I work as a photographer, a writer and as a program manager. I’m passionate about seeing things organized, caught up, on track. I love taking ambiguous things and working to establish the structure and architecture. I love bringing order out of chaos. More recently, I’ve discovered that I love seeing people put to their highest use. It pains me to see underutilized folks, whether street people living far below their gifts or corporate people, pressed away from giving all they have by bureaucracy and politics. There.
Hi Jennifer,
It’s great to meet you!
Structure and expression are indeed a beautiful combination for a photographer and a writer! It seems like you’ve found the subject that keeps pulling you back to two to put forth a compelling message. Now the next step is wrapping that up in an irresistible offer. π
I have an idea of the things that are at the crossroads of your skills and your most passionate challenges, but what if I am having trouble turning that into a unique proposition in the world? What skills/tips/tricks should I be using to discover this?
I think it’s a great question and challenge, by the way.
Warmest,
Jonathan
Hi Three Money Methods,
Look for what you know, what you don’t know and what problems you can solve around the two — your skills and your passionate challenges. Talk to people about the problems their having. Listen to what you uniquely bring to the climate and terrain that already exisits. π
Thanks, Liz, for your consistent and pragmatic approach to self-discovery and what I would call “self-victory.” And thank you for deconstructing the ever-selfish motto “doing what you love,” which again reminds us of the subtle persistence and toxicity of such axioms in our respective professional worlds…
Hi Frank,
Thank you for noticing. Doing what we love is work. Yeah. We have to pay attention to what we’re good at and what servers others. Serving ourselves isn’t really serving … heh heh
Finding that place that our skills and our passions are useful and productive in the world is the magic to doing what we love and making a business of it. In the end there’s still a whole lot of work still involved. Anyone who does that knows!

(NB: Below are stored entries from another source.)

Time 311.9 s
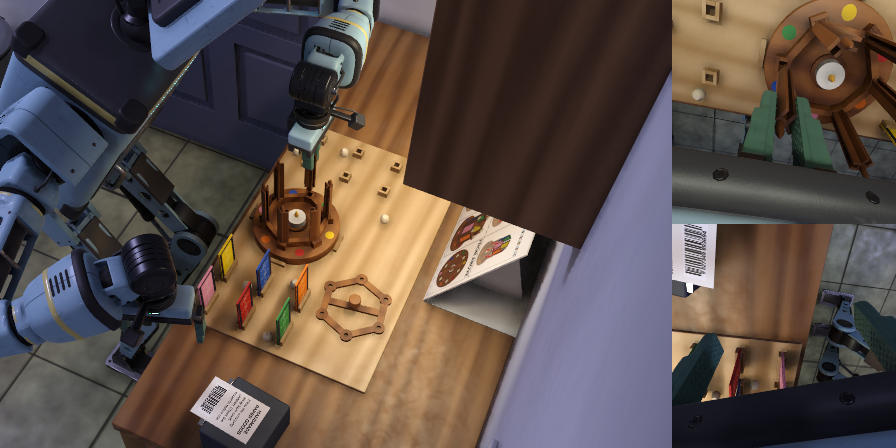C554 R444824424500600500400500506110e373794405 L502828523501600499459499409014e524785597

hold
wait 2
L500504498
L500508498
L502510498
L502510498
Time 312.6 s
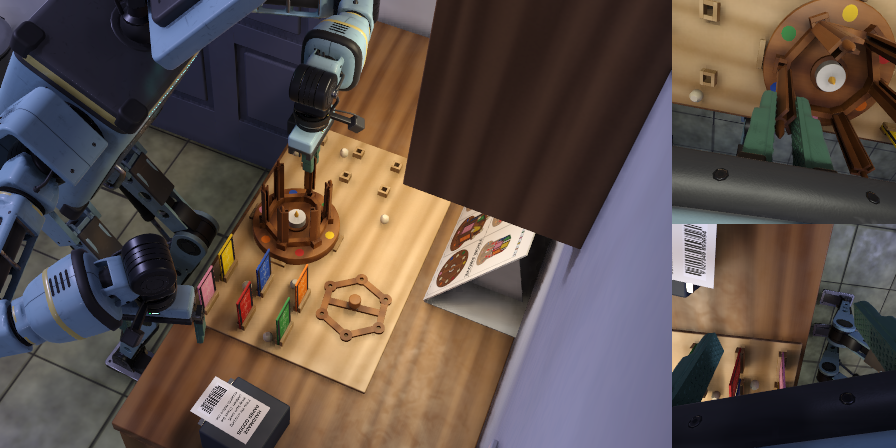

Thanks, Liz, for the opening and invite to explore Visible Authenticity. I love the idea about stepping back as being a part of stepping forward (and thanks to Linda too for this reminder). My friend, author Dan Millman, used to remind me that pole vaulters back way up before leaping across a giant chasm. I guess I must be readying for such a leap. I see others around who are too. The trick seems to be trusting that we are all “right on schedule” with our stepping back or stepping forward.
For me, the step back is exactly about this topic – exploring it more deeply. My passion is also all around connection, Liz. In my case, the passion is to help people see that connection with Self is the issue underlying all issues and to teach them how to Get Connected again and again – whether it’s a client with a money challenge, a weight loss challenge, a spiritual dilemma, a new business glitch, a health challenge, or anything else…it’s all about Getting Connected – and when we do, wondrous things occur – Getting Connected is a daily practice and though it often sounds a bit esoteric, it’s the most practical thing wew can do. There. I said it.